Nuclear Fusion Breakthrough: China Heats Hydrogen Plasma to 50 Million Degrees
SUSTAINING THE HEAT
Barely a week after Germany’s latest Stellerator reactor was able to sustain a cloud of hydrogen plasma for a quarter of a second at 80 million degrees Celsius, news from China indicated that Germany might now have new competition on the block.
Chinese physicists have announced that their own nuclear fusion reactor, called the Experimental Advanced Superconducting Tokamak (EAST), has produced and sustained hydrogen plasma at 49.999 million degrees Celsius for 102 seconds.
To put that into context, the team, which hails from China’s Institute of Physical Science, states that they were able to create hydrogen and heat it to conditions mimicking what we find at the center of stars. And they were able to sustain these conditions for over a minute.
These milestones, that of Germany and China, represent a proof of concept for controlled nuclear fusion. Through these experiments, scientists could eventually come to manipulate the plasma away from the walls of the reactor and harness the energy and particles that it releases. If these records could be outclassed in the future, it would go a long way to achieving clean, limitless energy for our needs.
HOTTER THAN THE SUN
In contrast to nuclear fission, nuclear fusion is able to produce huge amounts of energy without any radioactive waste or the costs needed to manage nuclear byproducts.
What’s stopping nuclear fusion from replacing most of our nuclear power plants is the technical challenges to making it into a reality.
While nuclear fission requires heating for it to occur, the scale needed to achieve fusion is much larger, a few hundred degrees for fission compared to million of degrees for fusion.
The team behind Germany’s US$1 billion stellarator nuclear fusion machine believes that the ideal temperature is 100 million degrees Celsius and China’s team was aiming for the same benchmark. Instead, they had to settle for almost 50 million degrees.
Their ultimate goal is to achieve 100 million degrees Celsius and maintain for around 1,000 seconds.
The German team says that it could potentially maintain its plasma at 80 million degrees for as long as 30 minutes.

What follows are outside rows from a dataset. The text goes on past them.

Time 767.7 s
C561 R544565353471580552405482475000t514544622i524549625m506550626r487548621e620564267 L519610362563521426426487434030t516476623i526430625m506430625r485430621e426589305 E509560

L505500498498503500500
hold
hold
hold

Notably, the result from China is based on a press release with no publication in any journal so far. To that end, details still need to be confirmed. However, if the claims do hold up, the competition between the two teams may lead to a breakthrough that would allow for development of practical nuclear fusion, even if it remains decades away…after all, that’s just the blink of an eye in the grand scheme of things.